Whatever the case may be, our longstanding fixation with cinema’s soul survivor seems to have never wavered – and nor does it appear to be going extinct any time soon either. Deserted and cast aside by humanity – and left to fend for themselves in a new and strange environment, we as the audience can only surrender as defenceless onlookers as these accidental heroes navigate through a post-apocalyptic wasteland of lifeless cities and barren streets.
Whichever way you choose to look at it, the lucky or unlucky individual must quickly learn to come to terms with their affliction…lest the physical and psychological horror of their bleak predicament be theirs, as well as their entire species undoing.

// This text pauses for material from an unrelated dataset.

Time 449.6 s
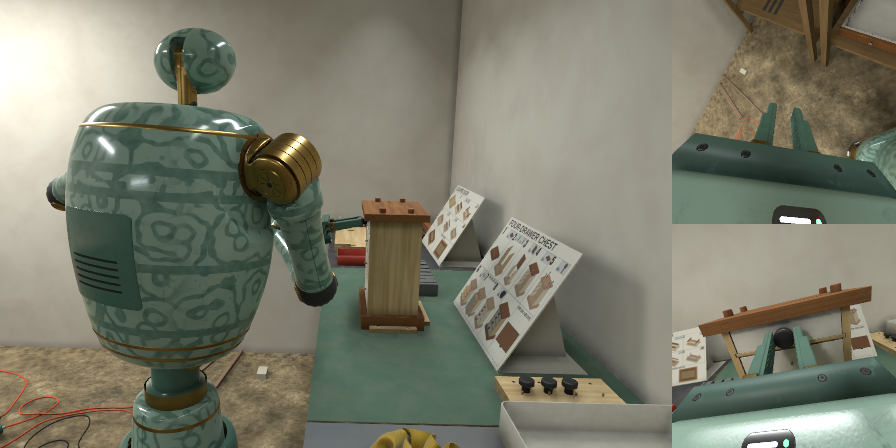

That’s a whole lot of pressure for one to have to carry on their shoulders; and as you may well expect, this is not always held with a high degree of finesse. Hurtling through a rollercoaster of heightened emotions, the accidental hero transitions through everything from shock, panic, grief, disillusionment, self-destruction, delirium and denial. All-the-while toeing the precarious tightrope that separates the rational mind from the deranged, their crusade for redemption is often fraught with pitfalls. With all the time in the world for self-reflection, they’re often left lamenting the interactivity and the connectivity of a society now rendered obsolete.

For many of us, going to the cinema and surrendering to the fictional universes offered on screen has been a tried and tested way for us to escape the routine banality of our everyday lives. But what can be said about the transition of our lives post-covid – now that cinemas and theatres have been all but boarded shut, and our realities have suddenly become stranger than the fiction we’re more accustomed to seeing up there on the screen?
In the 1985 film The Quiet Earth – New Zealand’s first major science-fiction picture, scientist Zac Hobson (played by eclectic musician and satirical news frontman, Bruno Lawrence – who incidentally also co-wrote the script for the film) awakens to find his alarm clock frozen at 6:12. He peers through the blinds and locates a strikingly unusual red sun hanging low in the summer sky.
How long had he overslept, and what did he suppose had been the cause of the power outage?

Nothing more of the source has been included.